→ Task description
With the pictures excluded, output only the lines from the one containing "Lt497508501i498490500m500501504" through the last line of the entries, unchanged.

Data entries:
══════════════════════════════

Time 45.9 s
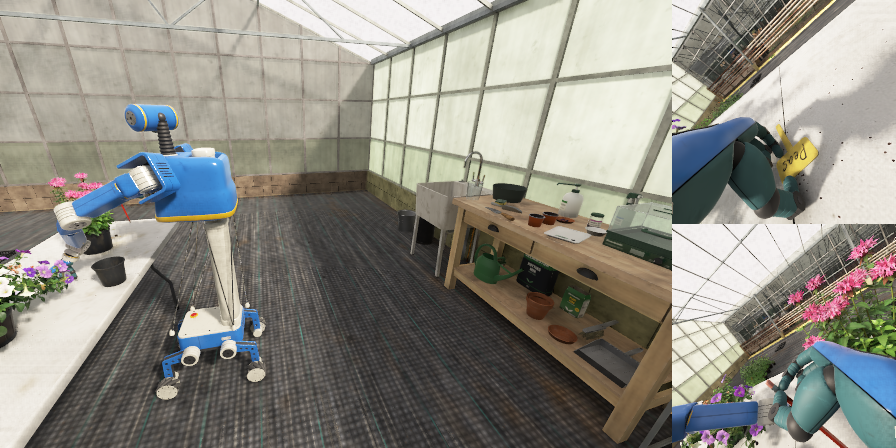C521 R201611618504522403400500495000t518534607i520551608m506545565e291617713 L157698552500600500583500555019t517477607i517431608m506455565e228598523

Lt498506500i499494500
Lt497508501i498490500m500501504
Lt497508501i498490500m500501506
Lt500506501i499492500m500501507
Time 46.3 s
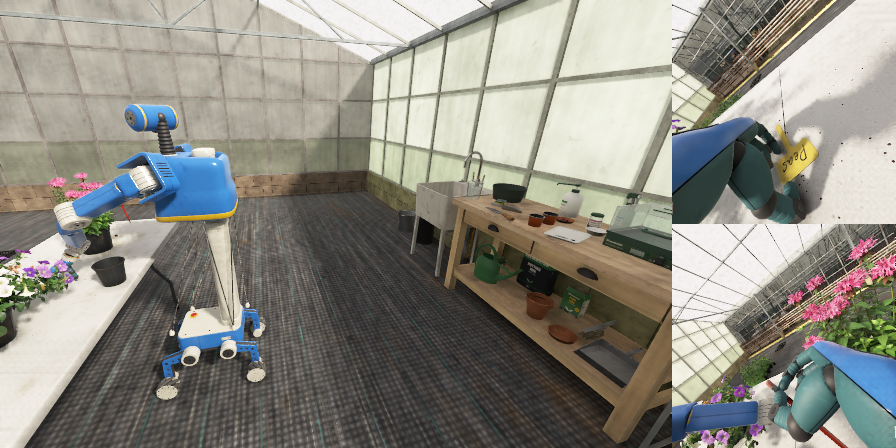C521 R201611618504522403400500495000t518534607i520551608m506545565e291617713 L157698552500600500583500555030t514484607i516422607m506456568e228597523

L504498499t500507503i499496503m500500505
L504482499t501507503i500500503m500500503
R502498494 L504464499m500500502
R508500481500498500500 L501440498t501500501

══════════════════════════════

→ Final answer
Lt497508501i498490500m500501504
Lt497508501i498490500m500501506
Lt500506501i499492500m500501507
Time 46.3 s
C521 R201611618504522403400500495000t518534607i520551608m506545565e291617713 L157698552500600500583500555030t514484607i516422607m506456568e228597523

L504498499t500507503i499496503m500500505
L504482499t501507503i500500503m500500503
R502498494 L504464499m500500502
R508500481500498500500 L501440498t501500501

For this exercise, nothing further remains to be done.